Only child events carry depth values; parent events intentionally have NA for depth fields and are excluded before running the check.

Code
child_events <- event |>
  filter(!is.na(minimumDepthInMeters))

issues <- check_depth(child_events, report = TRUE, depthmargin = 20)

if (is.null(issues) || nrow(issues) == 0) {
  cat("No issues found.\n")
} else {
  datatable(issues, rownames = FALSE, options = list(pageLength = 15))
}

Spatial distribution

plot_map() renders a static map of all event coordinates zoomed to the extent of the data. This provides a visual sanity check that points fall within Tampa Bay and that no coordinates are obviously misplaced (e.g., on land, in the wrong bay segment, or at 0, 0).

Code
plot_map(event, zoom = TRUE)

Taxon name matching

match_taxa() cross-checks scientific names against WoRMS using the wm_records_taxamatch API endpoint, which applies fuzzy phonetic matching and returns multiple candidate matches ranked by similarity score.

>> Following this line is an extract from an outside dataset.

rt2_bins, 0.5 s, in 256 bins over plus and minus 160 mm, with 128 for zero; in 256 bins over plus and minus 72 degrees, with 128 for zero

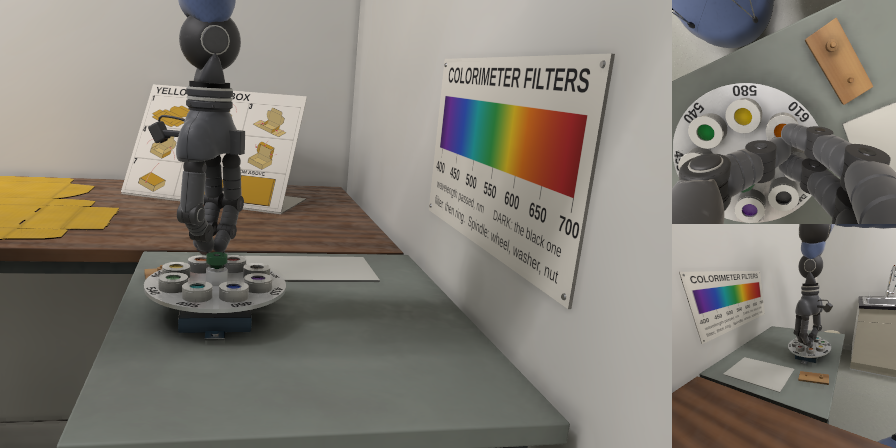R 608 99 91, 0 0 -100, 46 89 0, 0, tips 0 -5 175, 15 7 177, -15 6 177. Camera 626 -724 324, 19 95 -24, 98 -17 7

When more than one accepted WoRMS record matches a name, the function prompts interactively for the user to select the correct one.

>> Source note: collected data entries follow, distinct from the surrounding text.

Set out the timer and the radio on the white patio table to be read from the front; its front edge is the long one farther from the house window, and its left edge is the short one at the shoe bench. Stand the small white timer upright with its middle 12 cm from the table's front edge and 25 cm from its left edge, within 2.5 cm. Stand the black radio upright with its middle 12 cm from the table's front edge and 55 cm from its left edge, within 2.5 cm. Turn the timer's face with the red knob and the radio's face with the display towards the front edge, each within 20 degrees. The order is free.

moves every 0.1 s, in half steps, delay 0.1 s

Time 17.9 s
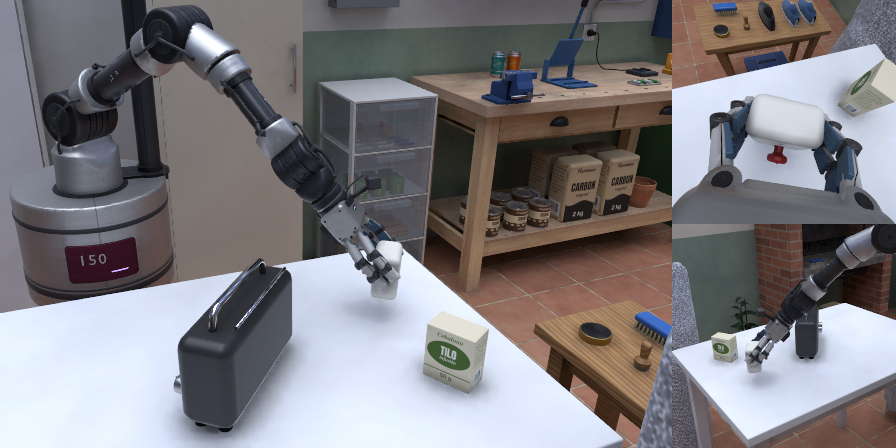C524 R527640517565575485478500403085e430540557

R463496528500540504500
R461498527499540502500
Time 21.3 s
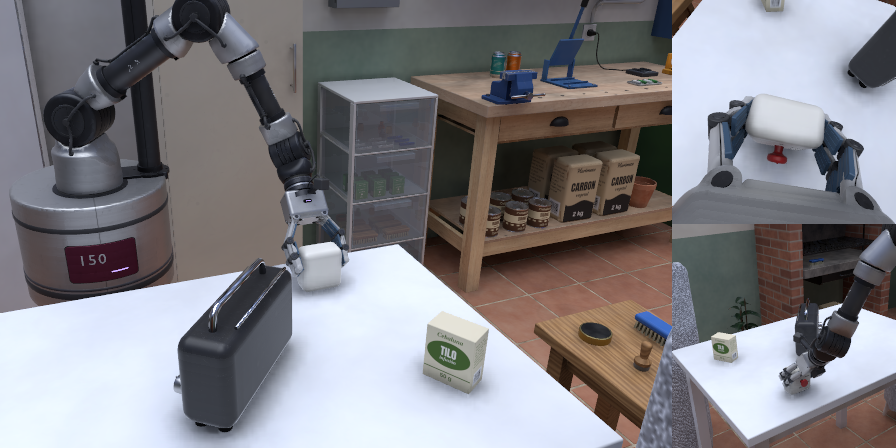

This check is independent of the WoRMS lookup in convert_to_dwc.R, which uses wm_records_names(). It provides a second opinion that the resolved names are unambiguous in WoRMS. Because it requires interactive input it is not run during rendering — to use it, run the following in an interactive R session after loading the occurrence data:

Code
match_taxa(unique(occurrence$scientificName))

Names flagged as ambiguous by this function should be reviewed against the aphia_overrides vector in convert_to_dwc.R to confirm the correct AphiaID is pinned for each genus.